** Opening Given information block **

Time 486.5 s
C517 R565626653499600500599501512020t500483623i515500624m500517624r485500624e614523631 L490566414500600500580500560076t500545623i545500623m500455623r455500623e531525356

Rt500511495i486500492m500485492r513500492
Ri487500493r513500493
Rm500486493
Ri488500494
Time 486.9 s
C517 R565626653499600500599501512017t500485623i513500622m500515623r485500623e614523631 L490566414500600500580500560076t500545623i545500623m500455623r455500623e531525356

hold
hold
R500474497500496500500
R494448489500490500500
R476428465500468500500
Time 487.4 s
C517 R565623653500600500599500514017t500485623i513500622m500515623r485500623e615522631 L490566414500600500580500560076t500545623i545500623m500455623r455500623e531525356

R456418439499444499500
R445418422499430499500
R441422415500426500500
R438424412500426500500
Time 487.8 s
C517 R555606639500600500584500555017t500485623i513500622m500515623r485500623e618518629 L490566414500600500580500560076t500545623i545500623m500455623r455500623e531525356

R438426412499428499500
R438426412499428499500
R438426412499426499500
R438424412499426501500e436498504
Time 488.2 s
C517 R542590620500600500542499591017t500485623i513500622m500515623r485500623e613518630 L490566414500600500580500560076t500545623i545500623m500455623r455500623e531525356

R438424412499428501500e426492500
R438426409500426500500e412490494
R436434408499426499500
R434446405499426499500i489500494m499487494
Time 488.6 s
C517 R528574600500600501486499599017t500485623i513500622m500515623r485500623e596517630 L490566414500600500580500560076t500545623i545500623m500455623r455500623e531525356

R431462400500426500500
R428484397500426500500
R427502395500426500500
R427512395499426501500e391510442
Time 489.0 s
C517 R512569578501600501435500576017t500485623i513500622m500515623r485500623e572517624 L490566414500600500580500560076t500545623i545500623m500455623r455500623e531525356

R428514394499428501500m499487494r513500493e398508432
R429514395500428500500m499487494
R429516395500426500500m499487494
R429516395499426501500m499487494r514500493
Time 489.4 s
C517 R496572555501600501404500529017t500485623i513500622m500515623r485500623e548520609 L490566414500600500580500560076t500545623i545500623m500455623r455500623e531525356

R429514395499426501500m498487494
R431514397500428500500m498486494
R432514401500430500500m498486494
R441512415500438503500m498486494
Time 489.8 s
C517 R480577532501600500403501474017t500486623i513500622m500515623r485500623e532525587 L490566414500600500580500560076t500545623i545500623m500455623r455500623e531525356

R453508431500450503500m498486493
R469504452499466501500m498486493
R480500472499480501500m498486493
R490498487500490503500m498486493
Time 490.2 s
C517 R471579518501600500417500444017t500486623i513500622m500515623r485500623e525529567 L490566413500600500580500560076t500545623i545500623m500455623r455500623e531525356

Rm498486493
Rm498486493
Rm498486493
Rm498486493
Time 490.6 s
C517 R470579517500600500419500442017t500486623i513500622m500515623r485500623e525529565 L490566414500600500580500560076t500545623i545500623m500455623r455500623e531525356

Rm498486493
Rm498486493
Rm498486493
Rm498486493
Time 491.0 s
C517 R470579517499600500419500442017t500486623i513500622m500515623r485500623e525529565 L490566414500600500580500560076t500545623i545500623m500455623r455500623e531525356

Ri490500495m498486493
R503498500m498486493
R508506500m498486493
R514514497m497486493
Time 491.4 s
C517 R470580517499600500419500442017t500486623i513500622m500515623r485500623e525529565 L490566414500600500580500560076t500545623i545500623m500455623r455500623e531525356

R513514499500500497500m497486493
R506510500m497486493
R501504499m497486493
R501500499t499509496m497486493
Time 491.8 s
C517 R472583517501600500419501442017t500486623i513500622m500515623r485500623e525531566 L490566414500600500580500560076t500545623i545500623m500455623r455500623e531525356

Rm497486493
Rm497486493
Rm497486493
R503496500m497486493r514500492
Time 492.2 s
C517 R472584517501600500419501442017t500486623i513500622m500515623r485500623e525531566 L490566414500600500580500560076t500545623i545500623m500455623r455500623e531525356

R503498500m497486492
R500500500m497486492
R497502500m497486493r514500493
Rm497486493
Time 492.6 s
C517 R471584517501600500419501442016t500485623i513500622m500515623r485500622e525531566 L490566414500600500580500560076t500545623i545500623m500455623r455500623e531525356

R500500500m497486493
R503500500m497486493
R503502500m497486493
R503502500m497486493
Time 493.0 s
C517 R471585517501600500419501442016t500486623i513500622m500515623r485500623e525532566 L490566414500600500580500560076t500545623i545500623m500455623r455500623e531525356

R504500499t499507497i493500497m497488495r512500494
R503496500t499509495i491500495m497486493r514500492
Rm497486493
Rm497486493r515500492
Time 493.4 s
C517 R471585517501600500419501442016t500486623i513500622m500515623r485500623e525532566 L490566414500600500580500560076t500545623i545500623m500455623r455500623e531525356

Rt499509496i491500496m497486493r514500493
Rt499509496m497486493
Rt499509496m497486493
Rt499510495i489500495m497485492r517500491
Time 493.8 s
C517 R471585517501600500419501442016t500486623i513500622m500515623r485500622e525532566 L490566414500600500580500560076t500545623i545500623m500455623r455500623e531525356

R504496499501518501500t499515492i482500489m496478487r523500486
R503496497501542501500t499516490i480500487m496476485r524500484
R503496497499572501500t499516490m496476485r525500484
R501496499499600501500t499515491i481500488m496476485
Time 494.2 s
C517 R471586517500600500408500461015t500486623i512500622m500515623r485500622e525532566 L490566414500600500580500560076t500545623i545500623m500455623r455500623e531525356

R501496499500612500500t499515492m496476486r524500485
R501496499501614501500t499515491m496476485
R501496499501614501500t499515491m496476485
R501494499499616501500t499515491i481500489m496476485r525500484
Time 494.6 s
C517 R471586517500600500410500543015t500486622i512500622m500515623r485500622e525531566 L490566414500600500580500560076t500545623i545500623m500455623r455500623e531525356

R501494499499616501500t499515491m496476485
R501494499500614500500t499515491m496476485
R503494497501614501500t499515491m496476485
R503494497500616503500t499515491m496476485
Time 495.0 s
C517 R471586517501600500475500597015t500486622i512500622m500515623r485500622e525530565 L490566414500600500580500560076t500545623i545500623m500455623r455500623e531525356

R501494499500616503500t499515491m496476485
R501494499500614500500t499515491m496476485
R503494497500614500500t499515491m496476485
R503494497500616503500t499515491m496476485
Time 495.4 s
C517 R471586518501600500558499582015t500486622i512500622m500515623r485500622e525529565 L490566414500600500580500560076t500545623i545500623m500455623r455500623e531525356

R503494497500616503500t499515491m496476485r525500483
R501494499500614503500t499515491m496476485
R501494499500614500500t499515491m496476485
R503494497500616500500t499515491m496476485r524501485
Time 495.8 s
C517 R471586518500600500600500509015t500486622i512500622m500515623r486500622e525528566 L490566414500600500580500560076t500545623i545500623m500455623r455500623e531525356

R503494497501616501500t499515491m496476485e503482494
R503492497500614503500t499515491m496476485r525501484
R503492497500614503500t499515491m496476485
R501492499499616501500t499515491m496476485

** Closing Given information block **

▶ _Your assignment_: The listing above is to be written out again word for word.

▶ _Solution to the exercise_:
Time 486.5 s
C517 R565626653499600500599501512020t500483623i515500624m500517624r485500624e614523631 L490566414500600500580500560076t500545623i545500623m500455623r455500623e531525356

Rt500511495i486500492m500485492r513500492
Ri487500493r513500493
Rm500486493
Ri488500494
Time 486.9 s
C517 R565626653499600500599501512017t500485623i513500622m500515623r485500623e614523631 L490566414500600500580500560076t500545623i545500623m500455623r455500623e531525356

hold
hold
R500474497500496500500
R494448489500490500500
R476428465500468500500
Time 487.4 s
C517 R565623653500600500599500514017t500485623i513500622m500515623r485500623e615522631 L490566414500600500580500560076t500545623i545500623m500455623r455500623e531525356

R456418439499444499500
R445418422499430499500
R441422415500426500500
R438424412500426500500
Time 487.8 s
C517 R555606639500600500584500555017t500485623i513500622m500515623r485500623e618518629 L490566414500600500580500560076t500545623i545500623m500455623r455500623e531525356

R438426412499428499500
R438426412499428499500
R438426412499426499500
R438424412499426501500e436498504
Time 488.2 s
C517 R542590620500600500542499591017t500485623i513500622m500515623r485500623e613518630 L490566414500600500580500560076t500545623i545500623m500455623r455500623e531525356

R438424412499428501500e426492500
R438426409500426500500e412490494
R436434408499426499500
R434446405499426499500i489500494m499487494
Time 488.6 s
C517 R528574600500600501486499599017t500485623i513500622m500515623r485500623e596517630 L490566414500600500580500560076t500545623i545500623m500455623r455500623e531525356

R431462400500426500500
R428484397500426500500
R427502395500426500500
R427512395499426501500e391510442
Time 489.0 s
C517 R512569578501600501435500576017t500485623i513500622m500515623r485500623e572517624 L490566414500600500580500560076t500545623i545500623m500455623r455500623e531525356

R428514394499428501500m499487494r513500493e398508432
R429514395500428500500m499487494
R429516395500426500500m499487494
R429516395499426501500m499487494r514500493
Time 489.4 s
C517 R496572555501600501404500529017t500485623i513500622m500515623r485500623e548520609 L490566414500600500580500560076t500545623i545500623m500455623r455500623e531525356

R429514395499426501500m498487494
R431514397500428500500m498486494
R432514401500430500500m498486494
R441512415500438503500m498486494
Time 489.8 s
C517 R480577532501600500403501474017t500486623i513500622m500515623r485500623e532525587 L490566414500600500580500560076t500545623i545500623m500455623r455500623e531525356

R453508431500450503500m498486493
R469504452499466501500m498486493
R480500472499480501500m498486493
R490498487500490503500m498486493
Time 490.2 s
C517 R471579518501600500417500444017t500486623i513500622m500515623r485500623e525529567 L490566413500600500580500560076t500545623i545500623m500455623r455500623e531525356

Rm498486493
Rm498486493
Rm498486493
Rm498486493
Time 490.6 s
C517 R470579517500600500419500442017t500486623i513500622m500515623r485500623e525529565 L490566414500600500580500560076t500545623i545500623m500455623r455500623e531525356

Rm498486493
Rm498486493
Rm498486493
Rm498486493
Time 491.0 s
C517 R470579517499600500419500442017t500486623i513500622m500515623r485500623e525529565 L490566414500600500580500560076t500545623i545500623m500455623r455500623e531525356

Ri490500495m498486493
R503498500m498486493
R508506500m498486493
R514514497m497486493
Time 491.4 s
C517 R470580517499600500419500442017t500486623i513500622m500515623r485500623e525529565 L490566414500600500580500560076t500545623i545500623m500455623r455500623e531525356

R513514499500500497500m497486493
R506510500m497486493
R501504499m497486493
R501500499t499509496m497486493
Time 491.8 s
C517 R472583517501600500419501442017t500486623i513500622m500515623r485500623e525531566 L490566414500600500580500560076t500545623i545500623m500455623r455500623e531525356

Rm497486493
Rm497486493
Rm497486493
R503496500m497486493r514500492
Time 492.2 s
C517 R472584517501600500419501442017t500486623i513500622m500515623r485500623e525531566 L490566414500600500580500560076t500545623i545500623m500455623r455500623e531525356

R503498500m497486492
R500500500m497486492
R497502500m497486493r514500493
Rm497486493
Time 492.6 s
C517 R471584517501600500419501442016t500485623i513500622m500515623r485500622e525531566 L490566414500600500580500560076t500545623i545500623m500455623r455500623e531525356

R500500500m497486493
R503500500m497486493
R503502500m497486493
R503502500m497486493
Time 493.0 s
C517 R471585517501600500419501442016t500486623i513500622m500515623r485500623e525532566 L490566414500600500580500560076t500545623i545500623m500455623r455500623e531525356

R504500499t499507497i493500497m497488495r512500494
R503496500t499509495i491500495m497486493r514500492
Rm497486493
Rm497486493r515500492
Time 493.4 s
C517 R471585517501600500419501442016t500486623i513500622m500515623r485500623e525532566 L490566414500600500580500560076t500545623i545500623m500455623r455500623e531525356

Rt499509496i491500496m497486493r514500493
Rt499509496m497486493
Rt499509496m497486493
Rt499510495i489500495m497485492r517500491
Time 493.8 s
C517 R471585517501600500419501442016t500486623i513500622m500515623r485500622e525532566 L490566414500600500580500560076t500545623i545500623m500455623r455500623e531525356

R504496499501518501500t499515492i482500489m496478487r523500486
R503496497501542501500t499516490i480500487m496476485r524500484
R503496497499572501500t499516490m496476485r525500484
R501496499499600501500t499515491i481500488m496476485
Time 494.2 s
C517 R471586517500600500408500461015t500486623i512500622m500515623r485500622e525532566 L490566414500600500580500560076t500545623i545500623m500455623r455500623e531525356

R501496499500612500500t499515492m496476486r524500485
R501496499501614501500t499515491m496476485
R501496499501614501500t499515491m496476485
R501494499499616501500t499515491i481500489m496476485r525500484
Time 494.6 s
C517 R471586517500600500410500543015t500486622i512500622m500515623r485500622e525531566 L490566414500600500580500560076t500545623i545500623m500455623r455500623e531525356

R501494499499616501500t499515491m496476485
R501494499500614500500t499515491m496476485
R503494497501614501500t499515491m496476485
R503494497500616503500t499515491m496476485
Time 495.0 s
C517 R471586517501600500475500597015t500486622i512500622m500515623r485500622e525530565 L490566414500600500580500560076t500545623i545500623m500455623r455500623e531525356

R501494499500616503500t499515491m496476485
R501494499500614500500t499515491m496476485
R503494497500614500500t499515491m496476485
R503494497500616503500t499515491m496476485
Time 495.4 s
C517 R471586518501600500558499582015t500486622i512500622m500515623r485500622e525529565 L490566414500600500580500560076t500545623i545500623m500455623r455500623e531525356

R503494497500616503500t499515491m496476485r525500483
R501494499500614503500t499515491m496476485
R501494499500614500500t499515491m496476485
R503494497500616500500t499515491m496476485r524501485
Time 495.8 s
C517 R471586518500600500600500509015t500486622i512500622m500515623r486500622e525528566 L490566414500600500580500560076t500545623i545500623m500455623r455500623e531525356

R503494497501616501500t499515491m496476485e503482494
R503492497500614503500t499515491m496476485r525501484
R503492497500614503500t499515491m496476485
R501492499499616501500t499515491m496476485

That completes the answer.